The API Explorer project team welcomes contributions from the community. Together, we can grow API Explorer and make it a better framework.

Contribution Guidelines

Before you start working with API Explorer, please read our Developer Certificate of Origin. All contributions to this repository must be signed as described on that page. Your signature certifies that you wrote the patch or have the right to pass it on as an open-source patch.

Contribution Flow

Here are the typical steps in a contributor's workflow:

  • Fork the main API Explorer repository.
  • Clone your fork and set the upstream remote to the main API Explorer repository.
  • Set your name and e-mail in the Git configuration for signing.
  • Create a topic branch from where you want to base your work.
  • Setup your local environment to run and build API Explorer. See our build documentation.
  • Make commits of logical units.
  • Make sure your commit messages are in the proper format (see below).
  • Push your changes to a topic branch in your fork of the repository.
  • Submit a pull request.

Example:

# Clone your forked repository
git clone git@github.com:<github username>/api-explorer.git

# Navigate to the directory
cd api-explorer

# Set name and e-mail configuration
git config user.name "John Doe"
git config user.email johndoe@example.com

# Setup the upstream remote
git remote add upstream https://github.com/vmware/api-explorer.git

# Create a topic branch for your changes
git checkout -b my-new-feature master

# After making the desired changes, commit and push to your fork.
# note the usage of the -s option which signs your commit.  This is required.
git commit -a -s -m "Some detailed and helpful comment here"
git push origin my-new-feature

Staying In Sync With Upstream

When your branch gets out of sync with the master branch, use the following to update:

git checkout my-new-feature
git fetch -a
git pull --rebase upstream master
git push --force-with-lease origin my-new-feature

Updating Pull Requests

If your PR fails to pass CI, or requires changes based on code review, you'll most likely want to squash these changes into existing commits.

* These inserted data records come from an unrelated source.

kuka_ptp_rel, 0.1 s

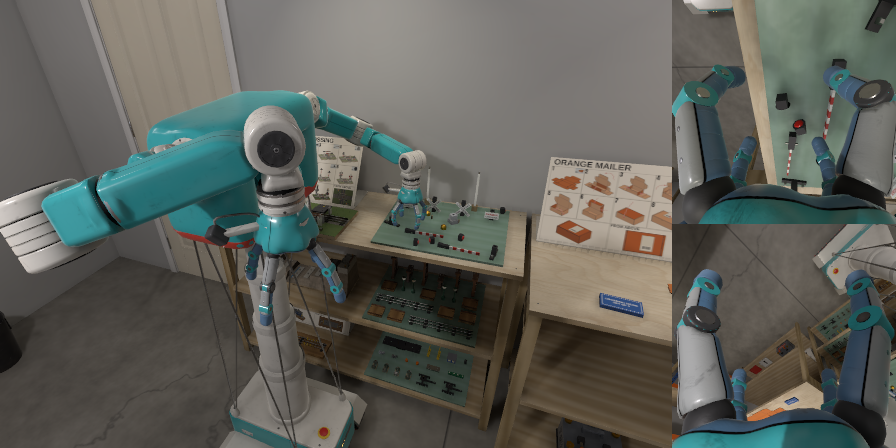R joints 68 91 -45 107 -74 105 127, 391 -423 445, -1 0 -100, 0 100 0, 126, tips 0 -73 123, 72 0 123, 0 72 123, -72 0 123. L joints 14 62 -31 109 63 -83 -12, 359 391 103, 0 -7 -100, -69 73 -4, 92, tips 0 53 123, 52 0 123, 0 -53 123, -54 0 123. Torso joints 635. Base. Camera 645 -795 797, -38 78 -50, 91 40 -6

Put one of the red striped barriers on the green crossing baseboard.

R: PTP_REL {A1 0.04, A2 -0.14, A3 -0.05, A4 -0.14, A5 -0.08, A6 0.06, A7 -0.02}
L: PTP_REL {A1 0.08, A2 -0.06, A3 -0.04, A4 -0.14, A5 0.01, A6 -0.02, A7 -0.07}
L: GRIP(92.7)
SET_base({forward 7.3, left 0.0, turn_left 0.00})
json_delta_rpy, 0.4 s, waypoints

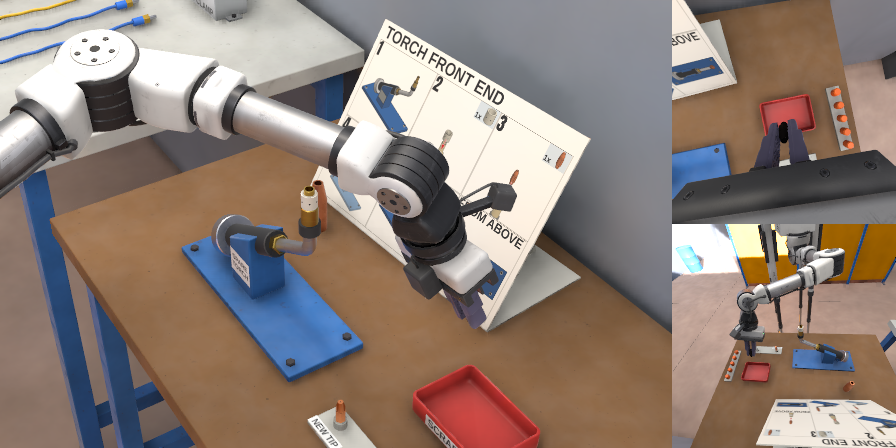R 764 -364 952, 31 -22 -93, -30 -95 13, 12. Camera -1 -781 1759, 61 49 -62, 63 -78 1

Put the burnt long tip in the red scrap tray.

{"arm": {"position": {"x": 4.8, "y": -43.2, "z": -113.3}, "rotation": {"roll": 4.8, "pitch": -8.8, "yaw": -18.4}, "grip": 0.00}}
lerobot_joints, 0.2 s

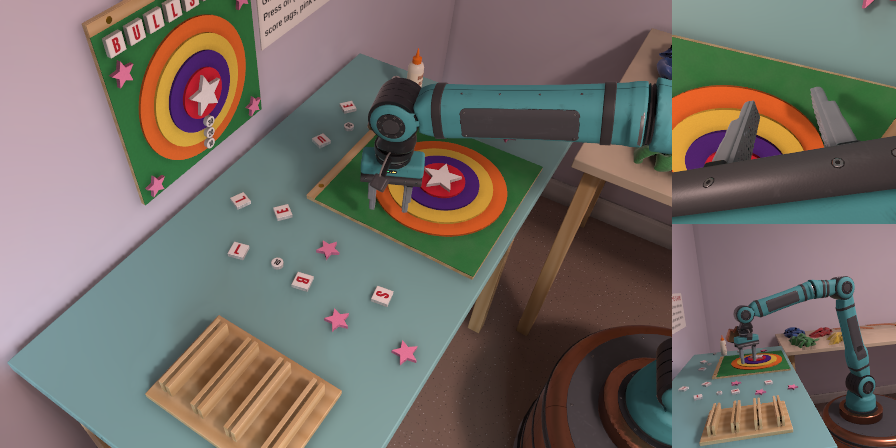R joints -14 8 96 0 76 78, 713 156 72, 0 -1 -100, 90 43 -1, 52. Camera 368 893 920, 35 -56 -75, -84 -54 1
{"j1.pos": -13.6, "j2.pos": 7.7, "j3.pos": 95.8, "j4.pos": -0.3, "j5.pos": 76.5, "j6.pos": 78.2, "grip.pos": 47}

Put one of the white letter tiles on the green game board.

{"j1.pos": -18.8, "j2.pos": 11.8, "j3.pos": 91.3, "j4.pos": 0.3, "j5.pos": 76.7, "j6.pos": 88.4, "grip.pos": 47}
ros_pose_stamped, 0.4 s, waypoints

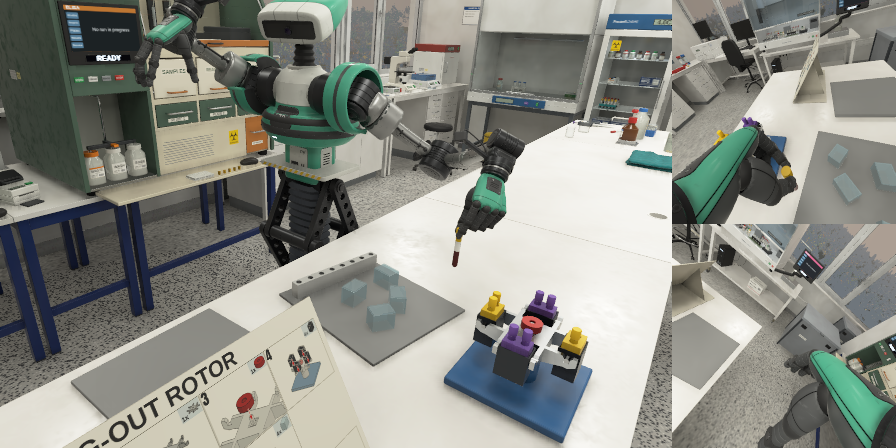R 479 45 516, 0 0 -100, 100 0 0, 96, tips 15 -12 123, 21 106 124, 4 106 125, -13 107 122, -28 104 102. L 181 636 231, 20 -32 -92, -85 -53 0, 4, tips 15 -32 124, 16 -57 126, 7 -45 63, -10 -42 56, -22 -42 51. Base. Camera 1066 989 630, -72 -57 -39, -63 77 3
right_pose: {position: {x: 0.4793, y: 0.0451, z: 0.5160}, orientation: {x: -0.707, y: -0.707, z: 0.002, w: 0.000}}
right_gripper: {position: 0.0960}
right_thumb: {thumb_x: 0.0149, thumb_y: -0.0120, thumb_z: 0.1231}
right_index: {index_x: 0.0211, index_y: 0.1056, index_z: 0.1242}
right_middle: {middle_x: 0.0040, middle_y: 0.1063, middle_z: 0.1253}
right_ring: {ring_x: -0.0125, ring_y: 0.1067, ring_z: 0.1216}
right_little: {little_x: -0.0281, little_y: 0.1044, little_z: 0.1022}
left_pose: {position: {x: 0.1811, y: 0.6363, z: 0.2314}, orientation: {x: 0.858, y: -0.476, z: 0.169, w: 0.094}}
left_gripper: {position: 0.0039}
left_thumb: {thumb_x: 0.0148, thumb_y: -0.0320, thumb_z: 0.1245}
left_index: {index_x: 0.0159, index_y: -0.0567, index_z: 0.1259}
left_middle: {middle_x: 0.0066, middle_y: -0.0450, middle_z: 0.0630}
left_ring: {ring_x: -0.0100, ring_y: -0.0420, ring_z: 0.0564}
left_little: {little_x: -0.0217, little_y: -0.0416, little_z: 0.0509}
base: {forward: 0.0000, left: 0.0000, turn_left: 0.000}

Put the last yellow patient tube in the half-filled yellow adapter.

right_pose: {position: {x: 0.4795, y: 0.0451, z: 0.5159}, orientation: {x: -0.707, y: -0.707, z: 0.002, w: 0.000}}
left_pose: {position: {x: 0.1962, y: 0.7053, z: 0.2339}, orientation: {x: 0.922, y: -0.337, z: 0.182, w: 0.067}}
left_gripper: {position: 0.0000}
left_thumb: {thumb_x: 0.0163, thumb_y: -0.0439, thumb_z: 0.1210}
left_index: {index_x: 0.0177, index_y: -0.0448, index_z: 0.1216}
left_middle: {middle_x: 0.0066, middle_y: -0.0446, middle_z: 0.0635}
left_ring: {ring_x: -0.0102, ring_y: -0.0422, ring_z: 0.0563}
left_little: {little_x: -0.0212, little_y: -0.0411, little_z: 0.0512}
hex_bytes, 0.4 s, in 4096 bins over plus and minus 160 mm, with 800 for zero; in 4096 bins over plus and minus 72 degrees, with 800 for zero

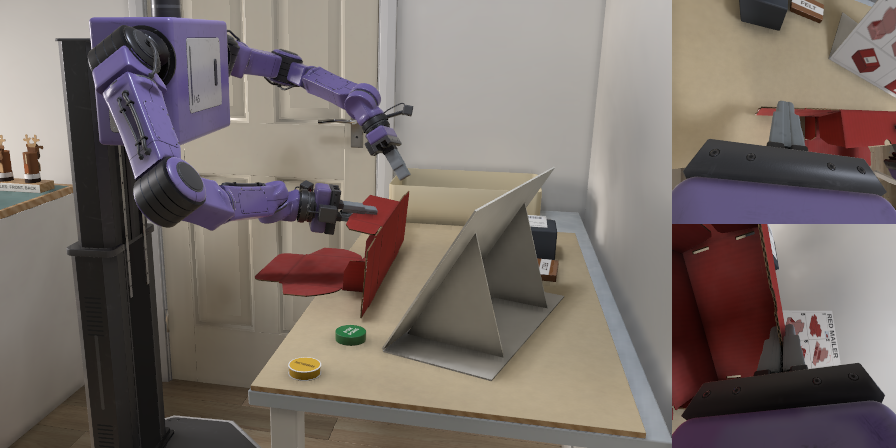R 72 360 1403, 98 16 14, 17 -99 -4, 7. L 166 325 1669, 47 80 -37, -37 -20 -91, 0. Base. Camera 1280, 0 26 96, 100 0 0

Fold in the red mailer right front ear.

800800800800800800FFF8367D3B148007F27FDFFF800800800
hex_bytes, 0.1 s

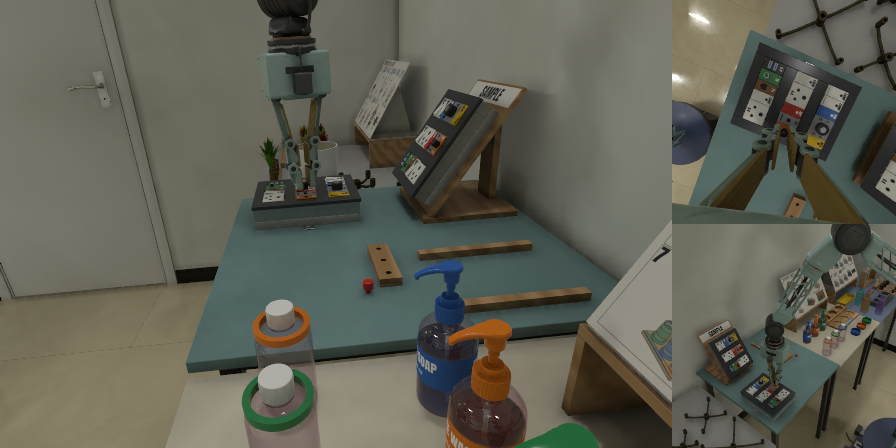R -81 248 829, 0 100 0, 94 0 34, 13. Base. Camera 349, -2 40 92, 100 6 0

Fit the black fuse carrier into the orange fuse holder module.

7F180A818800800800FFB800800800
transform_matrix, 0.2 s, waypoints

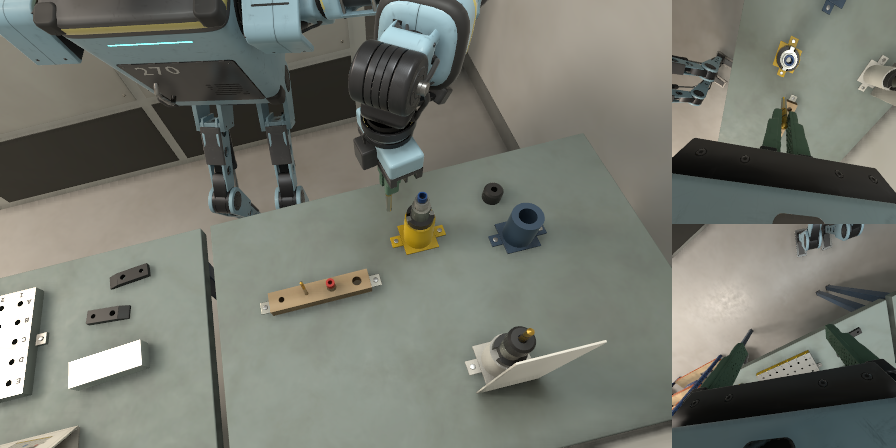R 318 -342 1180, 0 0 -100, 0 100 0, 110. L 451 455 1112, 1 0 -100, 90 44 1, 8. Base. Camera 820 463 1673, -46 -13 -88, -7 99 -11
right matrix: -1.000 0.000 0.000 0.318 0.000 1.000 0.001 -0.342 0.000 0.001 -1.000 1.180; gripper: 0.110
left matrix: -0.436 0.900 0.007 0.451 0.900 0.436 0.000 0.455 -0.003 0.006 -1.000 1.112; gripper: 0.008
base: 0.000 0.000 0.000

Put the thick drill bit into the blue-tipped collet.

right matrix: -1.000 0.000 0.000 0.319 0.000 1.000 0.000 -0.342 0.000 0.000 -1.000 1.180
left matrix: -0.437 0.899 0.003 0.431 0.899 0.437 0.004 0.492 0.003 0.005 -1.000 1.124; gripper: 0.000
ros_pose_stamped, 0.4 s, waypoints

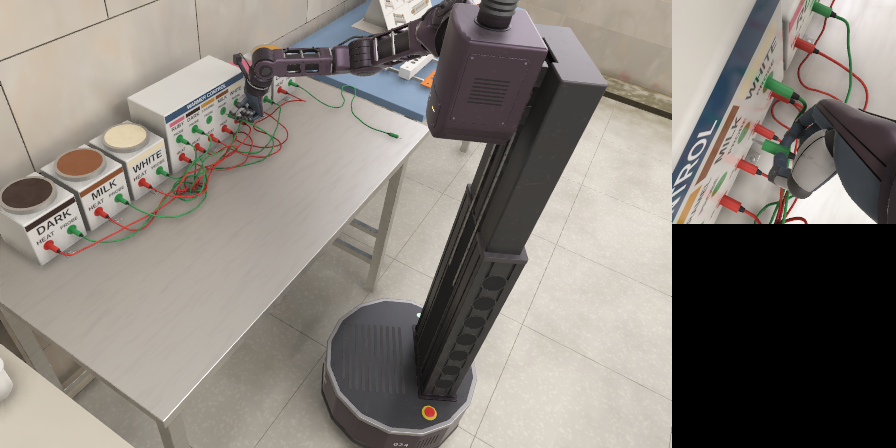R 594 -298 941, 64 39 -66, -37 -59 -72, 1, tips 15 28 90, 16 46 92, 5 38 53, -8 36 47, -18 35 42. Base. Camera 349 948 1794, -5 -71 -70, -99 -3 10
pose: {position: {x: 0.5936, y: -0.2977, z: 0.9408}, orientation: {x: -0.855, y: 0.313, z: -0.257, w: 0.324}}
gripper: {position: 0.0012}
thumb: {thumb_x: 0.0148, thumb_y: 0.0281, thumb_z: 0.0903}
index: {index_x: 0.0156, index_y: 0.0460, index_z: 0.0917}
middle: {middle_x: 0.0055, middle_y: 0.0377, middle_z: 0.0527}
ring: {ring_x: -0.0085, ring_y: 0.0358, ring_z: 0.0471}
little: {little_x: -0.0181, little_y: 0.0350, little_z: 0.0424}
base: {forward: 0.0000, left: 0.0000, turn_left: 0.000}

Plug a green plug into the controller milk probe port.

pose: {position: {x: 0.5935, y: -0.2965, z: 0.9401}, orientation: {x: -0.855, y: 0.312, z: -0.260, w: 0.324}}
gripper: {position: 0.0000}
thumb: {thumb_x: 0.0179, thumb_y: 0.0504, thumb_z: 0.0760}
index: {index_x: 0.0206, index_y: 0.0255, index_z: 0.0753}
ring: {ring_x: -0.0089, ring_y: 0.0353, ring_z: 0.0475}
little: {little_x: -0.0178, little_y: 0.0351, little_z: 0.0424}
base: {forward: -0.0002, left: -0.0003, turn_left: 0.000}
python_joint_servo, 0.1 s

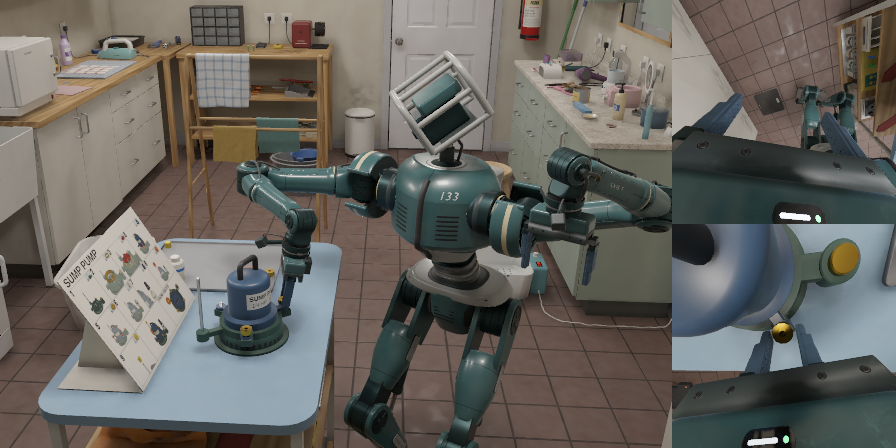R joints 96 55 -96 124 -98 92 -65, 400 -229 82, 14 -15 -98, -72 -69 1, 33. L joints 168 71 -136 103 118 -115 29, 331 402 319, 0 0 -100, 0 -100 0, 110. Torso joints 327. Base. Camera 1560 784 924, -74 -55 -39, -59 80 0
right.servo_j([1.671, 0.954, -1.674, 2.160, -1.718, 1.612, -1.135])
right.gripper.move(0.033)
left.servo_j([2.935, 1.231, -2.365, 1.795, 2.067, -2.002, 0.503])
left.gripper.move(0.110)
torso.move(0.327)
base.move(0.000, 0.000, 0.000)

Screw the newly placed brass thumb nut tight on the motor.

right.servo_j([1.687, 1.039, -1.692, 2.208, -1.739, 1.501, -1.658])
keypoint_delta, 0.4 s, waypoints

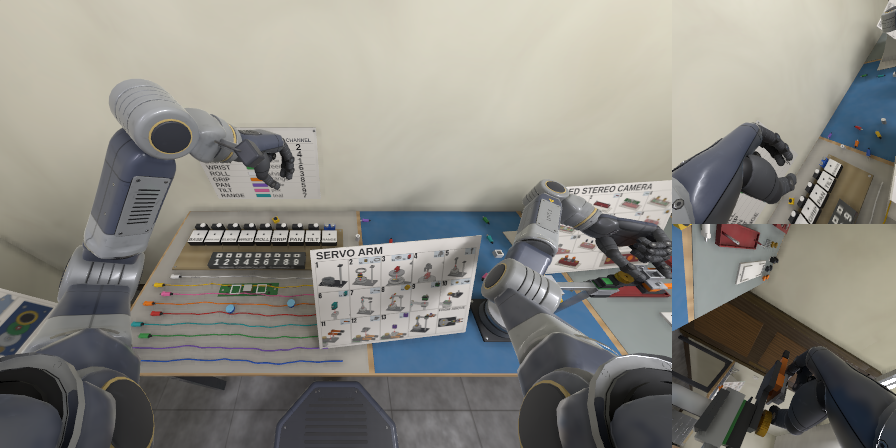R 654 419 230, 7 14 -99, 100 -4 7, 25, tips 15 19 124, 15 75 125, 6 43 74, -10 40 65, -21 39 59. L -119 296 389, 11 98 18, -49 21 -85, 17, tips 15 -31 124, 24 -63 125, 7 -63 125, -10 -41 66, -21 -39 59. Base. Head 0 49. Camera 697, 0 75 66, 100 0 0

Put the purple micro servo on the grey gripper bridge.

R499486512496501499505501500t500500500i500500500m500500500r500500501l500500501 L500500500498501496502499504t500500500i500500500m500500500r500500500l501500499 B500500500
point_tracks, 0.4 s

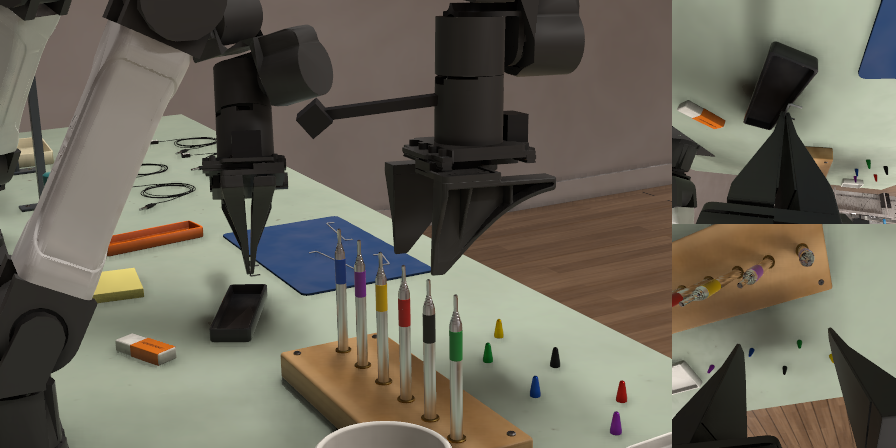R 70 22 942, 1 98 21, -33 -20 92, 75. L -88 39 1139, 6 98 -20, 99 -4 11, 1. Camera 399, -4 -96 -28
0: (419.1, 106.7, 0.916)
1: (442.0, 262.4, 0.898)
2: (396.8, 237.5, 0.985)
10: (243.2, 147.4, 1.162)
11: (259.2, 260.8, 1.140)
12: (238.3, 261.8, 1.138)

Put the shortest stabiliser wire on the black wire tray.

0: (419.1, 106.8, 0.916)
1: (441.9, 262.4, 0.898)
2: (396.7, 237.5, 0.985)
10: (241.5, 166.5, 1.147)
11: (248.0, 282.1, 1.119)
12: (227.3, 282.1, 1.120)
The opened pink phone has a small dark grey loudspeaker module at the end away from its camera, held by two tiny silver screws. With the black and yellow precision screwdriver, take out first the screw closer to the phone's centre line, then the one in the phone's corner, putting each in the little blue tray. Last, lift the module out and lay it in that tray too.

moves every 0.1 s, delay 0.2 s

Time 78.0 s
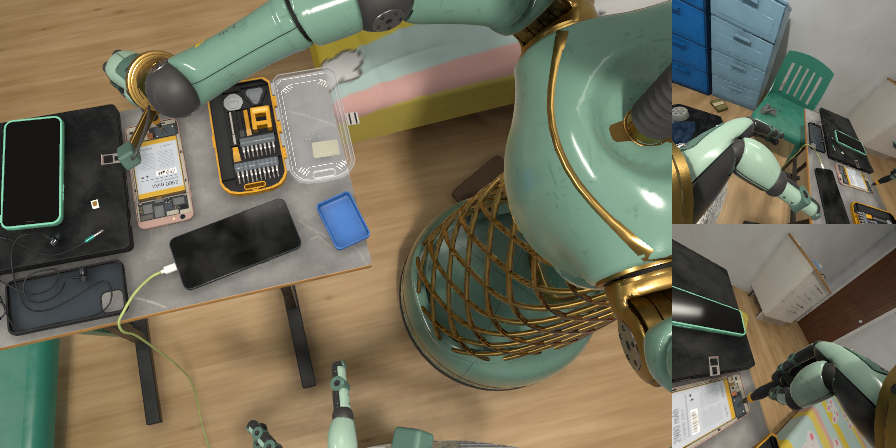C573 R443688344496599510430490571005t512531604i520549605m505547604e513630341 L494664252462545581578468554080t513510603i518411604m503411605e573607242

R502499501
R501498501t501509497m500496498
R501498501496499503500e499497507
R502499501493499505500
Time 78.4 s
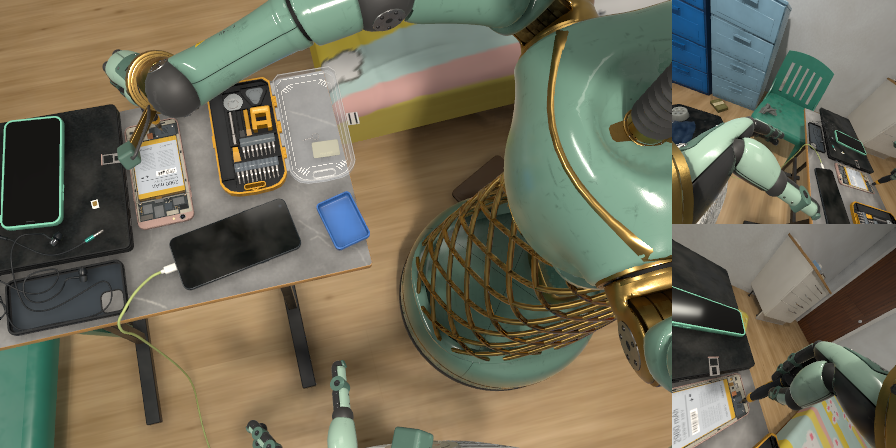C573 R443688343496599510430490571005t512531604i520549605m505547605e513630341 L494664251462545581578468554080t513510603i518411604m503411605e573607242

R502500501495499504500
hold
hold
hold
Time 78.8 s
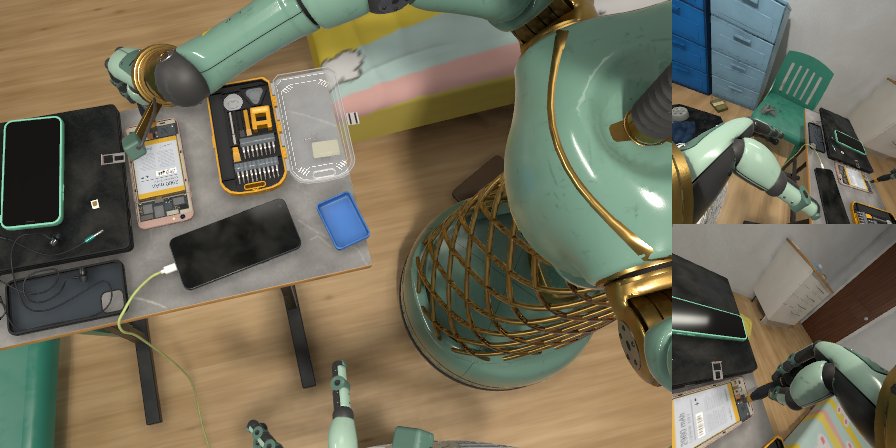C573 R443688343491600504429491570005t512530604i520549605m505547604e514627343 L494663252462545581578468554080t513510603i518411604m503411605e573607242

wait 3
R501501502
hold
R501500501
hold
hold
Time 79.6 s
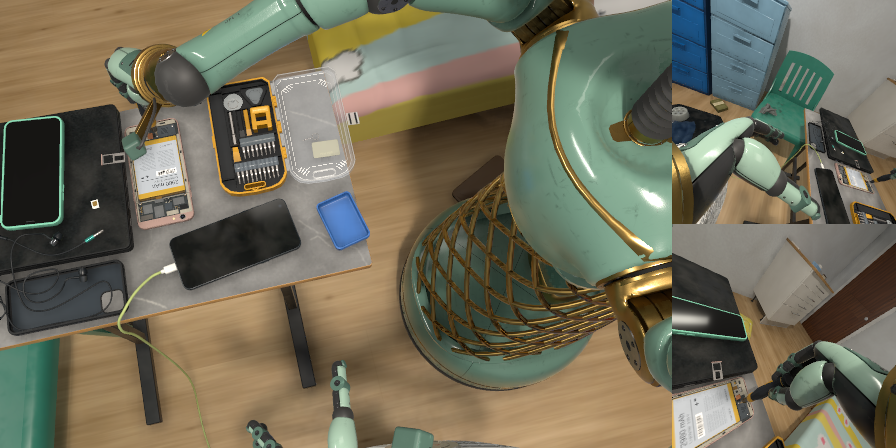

If your pull request contains a single commit, or your changes are related to the most recent commit, you can amend the commit.

git add .
git commit --amend
git push --force-with-lease origin my-new-feature

If you need to squash changes into an earlier commit, use the following:

git add .
git commit --fixup <commit>
git rebase -i --autosquash master
git push --force-with-lease origin my-new-feature

Make sure you add a comment to the PR indicating that your changes are ready to review. GitHub does not generate a notification when you use git push.

Formatting Commit Messages

Use this format for your commit message:

<title>
<BLANK LINE>
<detailed commit message>
<BLANK LINE>
<reference to closing an issue if applicable>
<BLANK LINE>
Signed-off-by: Your Name <your.email@example.com>

Writing Guidelines

These documents provide guidance creating a well-crafted commit message:

Reporting Bugs and Creating Issues

You can submit an issue or a bug to our GitHub repository. You must provide:

  • The version number of Angular
  • The version number of API Explorer
  • The browser name and version number
  • Any available console log messages that show the error.